16 May 2013
Noam Chomsky and Propaganda
Noam Chomsky at the British Library, 2013 © Ander McIntyre
Ander McIntyre is a photographer and a Fellow at the Eccles Centre for American Studies at the British Library. He is an occasional contributor to this blog:
A portrait of Noam Chomsky just before he delivered a lecture at the British Library on 19 March this year, as part of the series of events under the banner of the Library's new exhibition Propaganda: Power and Persuasion.
In 1988, Professor Chomsky wrote, in Language and Problems of Knowledge: The Managua Lectures (MIT Press),
Work of true aesthetic value follows canons and principles that are only in part subject to human choice; in part, they reflect our fundamental nature.
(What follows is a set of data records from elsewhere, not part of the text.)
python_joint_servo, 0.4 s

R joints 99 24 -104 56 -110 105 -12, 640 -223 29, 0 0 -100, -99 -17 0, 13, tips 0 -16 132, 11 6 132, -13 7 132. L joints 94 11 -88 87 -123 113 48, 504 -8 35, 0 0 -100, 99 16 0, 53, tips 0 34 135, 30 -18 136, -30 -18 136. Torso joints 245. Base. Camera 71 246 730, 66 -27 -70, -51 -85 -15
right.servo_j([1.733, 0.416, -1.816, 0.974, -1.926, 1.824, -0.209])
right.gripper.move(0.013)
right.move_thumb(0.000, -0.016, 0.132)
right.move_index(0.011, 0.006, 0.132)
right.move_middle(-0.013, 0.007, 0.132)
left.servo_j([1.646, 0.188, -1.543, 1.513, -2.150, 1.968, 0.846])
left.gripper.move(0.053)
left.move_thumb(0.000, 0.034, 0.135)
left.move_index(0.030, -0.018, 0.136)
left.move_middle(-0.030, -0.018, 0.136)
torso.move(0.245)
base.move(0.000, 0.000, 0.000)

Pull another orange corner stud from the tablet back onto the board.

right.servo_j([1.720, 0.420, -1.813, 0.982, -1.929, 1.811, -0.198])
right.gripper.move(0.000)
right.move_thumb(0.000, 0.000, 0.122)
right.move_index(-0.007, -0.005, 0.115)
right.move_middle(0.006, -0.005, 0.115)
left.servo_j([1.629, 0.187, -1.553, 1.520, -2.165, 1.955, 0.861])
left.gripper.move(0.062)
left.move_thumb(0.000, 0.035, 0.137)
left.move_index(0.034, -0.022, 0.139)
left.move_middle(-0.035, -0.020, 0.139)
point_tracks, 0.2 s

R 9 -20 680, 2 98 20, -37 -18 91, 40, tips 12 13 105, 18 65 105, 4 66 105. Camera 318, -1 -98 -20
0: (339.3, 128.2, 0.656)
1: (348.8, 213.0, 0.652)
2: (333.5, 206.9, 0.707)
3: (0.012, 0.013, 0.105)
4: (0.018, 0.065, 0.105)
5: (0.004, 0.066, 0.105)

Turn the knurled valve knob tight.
The result is that we can experience deep emotion - pleasure, pain, excitement, and so on - from certain creative work, though how and why remains largely unknown. But the very capacities of mind that open these possibilities to us exclude other possibilities forever. The limits of artistic creativity should, again, be a matter of joy, not sorrow, because they follow from the fact that there is a rich domain of aesthetic experience to which we have access.
A film of Chomsky's conversation at the Library with Jonathan Freedland is on our YouTube channel.
[A.M.]
I really like this photograph. It captures a trenchant and humane man without airs and graces who is, too, a very great thinker. The image is skilfully taken with no barrier between the subject and the viewer.